Some Additional Personal Observations: 

  • You have to be looking and anticipating certain things with this model: Reversals around key areas are the most profitable. 
    • So say the model predicts a change of color for a particular bar or time-frame. That's the time to start paying attention. Look for 1 extra confluence prior to entry. If you don't get that confluence, wait until you get it, even if the color has shifted, the trade may still work. My point is, this is a good "timing" model from the standpoint of "when" you need to start caring and paying attention. 
  • This model does give a lot of false positives, but a few big wins wipe out all bad losses. 
  • Start with 1 pair and add another pair every week. Scale your models up to 10 pairs total.
  • Your will get 2 - 3 big trades every week. 
  • Anticipate a weekly gain of about 0.5% - 1.5%. You are risking about 1.0% - 2.5% every week across all the different pairs. In other words, you trade small, stay diversified across multiple uncorrelated instruments, and focus on specific time-ranges. You will get around 3 - 6 instruments right consistently and that will make most of your money. So don't get hung up on any one trade or over analyze any one data point. 
  • If the predicted change is around a news event, skip it and focus on another pair or wait for the next change of color signal. 
  • Trend channels are your worst enemy - if you even suspect them - forget about the pair for that day. Alternatively, do the opposite of what the model is telling you because otherwise you will get caught up counter-trending lose. 
  • Trading this model is "uncomfortable" - you really don't ever trust it and it always feels like "this trade will never work, it's so counterintuitive," but there in lies the beauty. It makes you do what you don't want to do, which is the right thing to do (the thing you don't want to do, but you should do because it's the right thing to do in that situation). 
  • Concept of Inversions Occurs ~20 - 30% of the time: this is when the model is giving you one color (red or green), but the market seems to always be doing the opposite. This is an inversion scenario - nothing is wrong with the model and nothing is wrong with your trading either. You just have to realize an inversion has occurred and start doing the opposite or skip the pair altogether until the expectations re-align. This generally takes around 6 - 10 sessions (around 2 - 4 days) for an inversion to fix itself. Easiest way to identify an inversion with this model is to use the python script I gave you for the model predictions - pull the data for sequentially for the past 6 sessions (so don't pull the latest data - do a lookback). See if the predictions are matching the actual. If they are not - inversion has occurred. 
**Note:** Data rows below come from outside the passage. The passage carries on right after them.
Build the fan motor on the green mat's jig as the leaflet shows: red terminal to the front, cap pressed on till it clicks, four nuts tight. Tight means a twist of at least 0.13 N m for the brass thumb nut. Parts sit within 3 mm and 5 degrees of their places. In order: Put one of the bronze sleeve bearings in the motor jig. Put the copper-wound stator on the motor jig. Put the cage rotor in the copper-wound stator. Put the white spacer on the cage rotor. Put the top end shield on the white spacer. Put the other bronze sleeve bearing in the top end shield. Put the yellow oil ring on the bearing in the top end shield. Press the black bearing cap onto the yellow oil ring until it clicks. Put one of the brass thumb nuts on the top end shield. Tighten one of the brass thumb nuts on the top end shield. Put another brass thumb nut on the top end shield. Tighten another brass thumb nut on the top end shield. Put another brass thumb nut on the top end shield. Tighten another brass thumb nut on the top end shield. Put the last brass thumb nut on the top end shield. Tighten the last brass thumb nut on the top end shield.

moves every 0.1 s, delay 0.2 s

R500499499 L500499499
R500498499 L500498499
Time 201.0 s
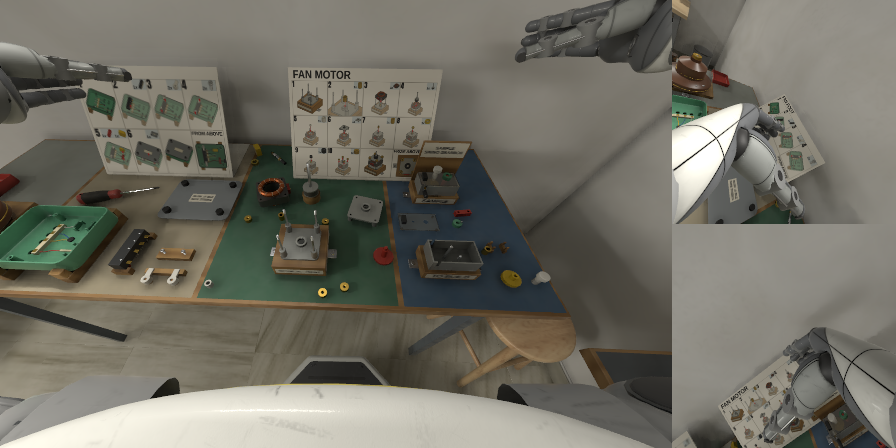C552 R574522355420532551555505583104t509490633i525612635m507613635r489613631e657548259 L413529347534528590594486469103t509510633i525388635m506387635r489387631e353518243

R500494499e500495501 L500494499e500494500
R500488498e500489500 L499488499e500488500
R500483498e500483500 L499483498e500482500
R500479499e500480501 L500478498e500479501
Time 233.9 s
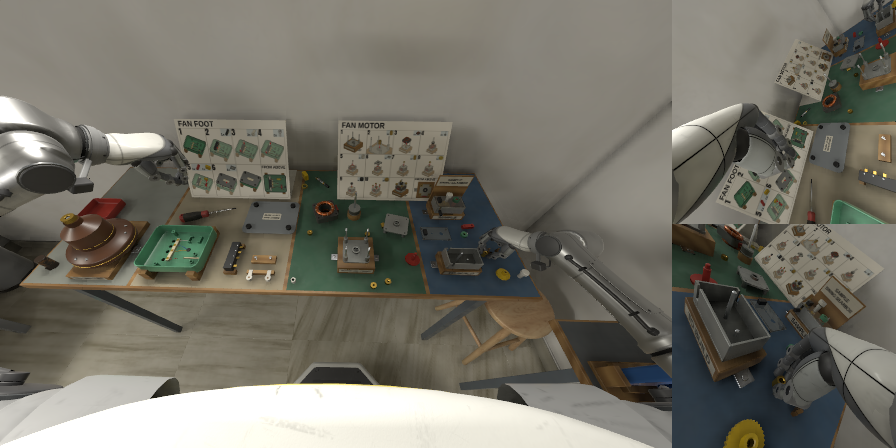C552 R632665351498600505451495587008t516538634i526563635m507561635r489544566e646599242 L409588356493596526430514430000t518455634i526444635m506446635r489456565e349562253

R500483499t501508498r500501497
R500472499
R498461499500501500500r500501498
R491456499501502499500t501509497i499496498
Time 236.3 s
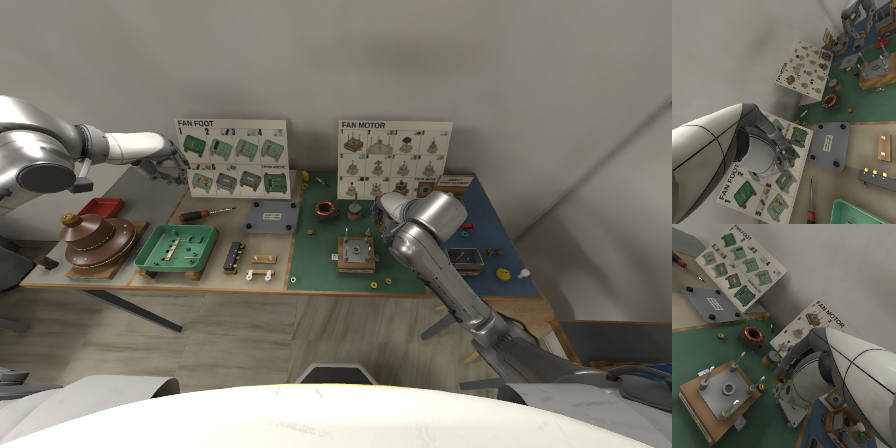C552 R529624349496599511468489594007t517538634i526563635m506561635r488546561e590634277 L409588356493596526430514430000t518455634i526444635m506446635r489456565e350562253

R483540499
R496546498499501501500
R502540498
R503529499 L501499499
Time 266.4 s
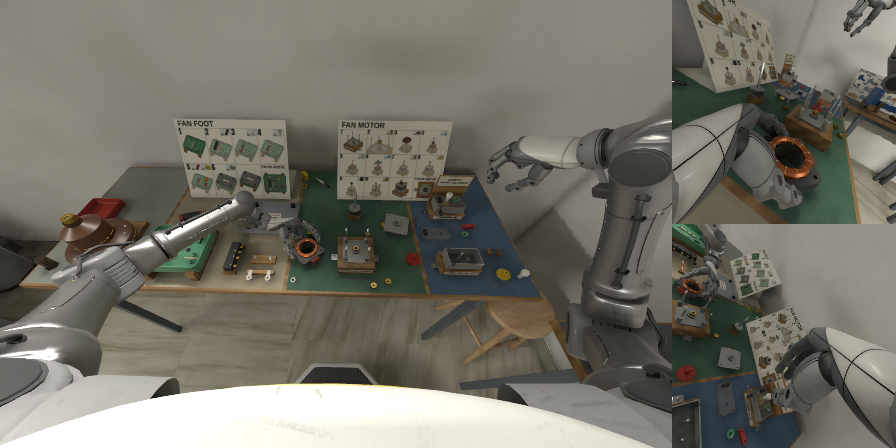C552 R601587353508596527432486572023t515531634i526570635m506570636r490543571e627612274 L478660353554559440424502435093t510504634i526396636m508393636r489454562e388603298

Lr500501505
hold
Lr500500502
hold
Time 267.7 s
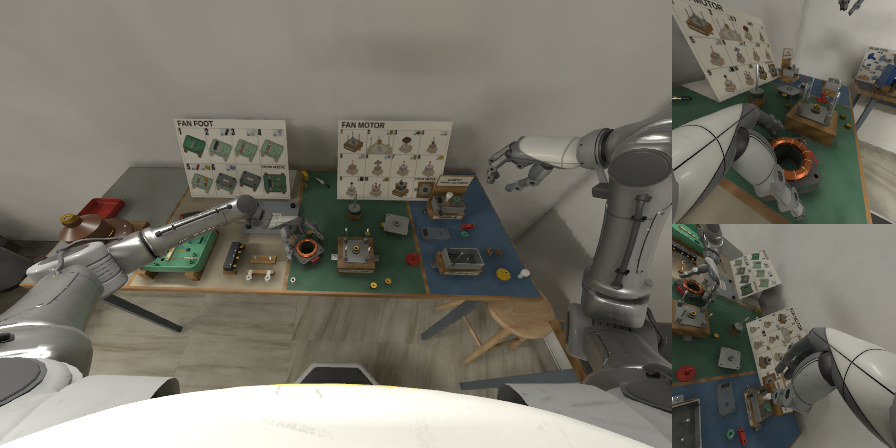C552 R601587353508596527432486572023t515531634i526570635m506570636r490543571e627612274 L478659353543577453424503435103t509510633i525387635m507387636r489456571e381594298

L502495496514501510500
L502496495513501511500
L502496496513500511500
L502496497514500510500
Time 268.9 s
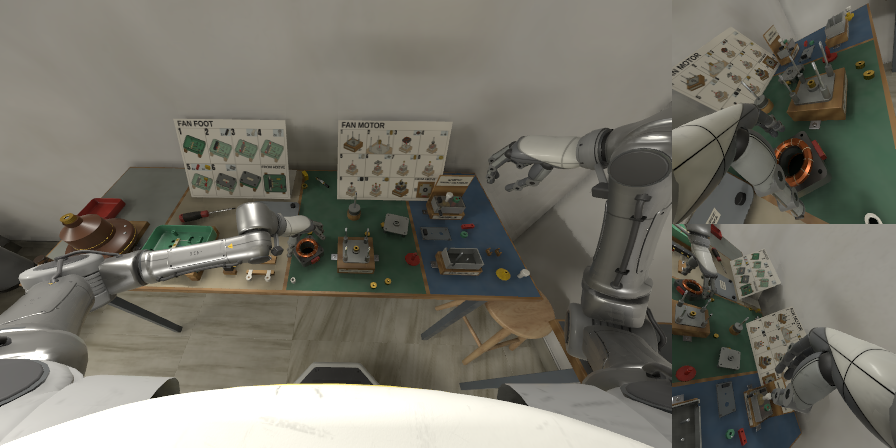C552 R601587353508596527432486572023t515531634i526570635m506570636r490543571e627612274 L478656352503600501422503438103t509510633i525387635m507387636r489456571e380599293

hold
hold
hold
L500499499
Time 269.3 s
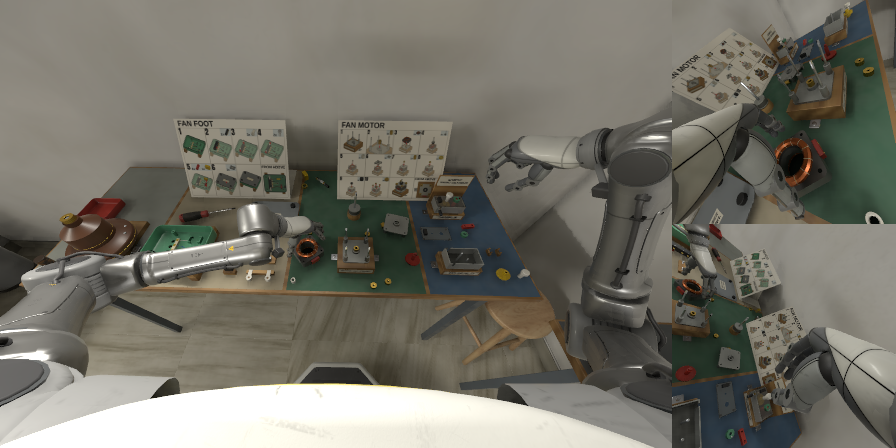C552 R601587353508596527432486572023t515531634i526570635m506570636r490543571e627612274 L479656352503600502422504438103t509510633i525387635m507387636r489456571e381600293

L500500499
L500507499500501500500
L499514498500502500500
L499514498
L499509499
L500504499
The model's predictions should be used as one component of your analysis rather than the sole decision-maker. By incorporating these elements, you can potentially improve the consistency of your trading results when using the PatchTST model.

I hope this helps.

Fair Value Gap (FVG) Script that I mentioned (these gaps work very much like supply and demand zones, in my experience): 

Thank you very much for your patient answer and selfless sharing. I have never seen such detailed and professional answers before. I will read your article repeatedly. These knowledge are particularly valuable to me. Best wishes to you.
 
Thomas Sawyer #:
Thank you very much for your patient answer and selfless sharing. I have never seen such detailed and professional answers before. I will read your article repeatedly. These knowledge are particularly valuable to me. Best wishes to you.

Thank you. Your kind words mean a lot!! Please reach out if you need any more assistance!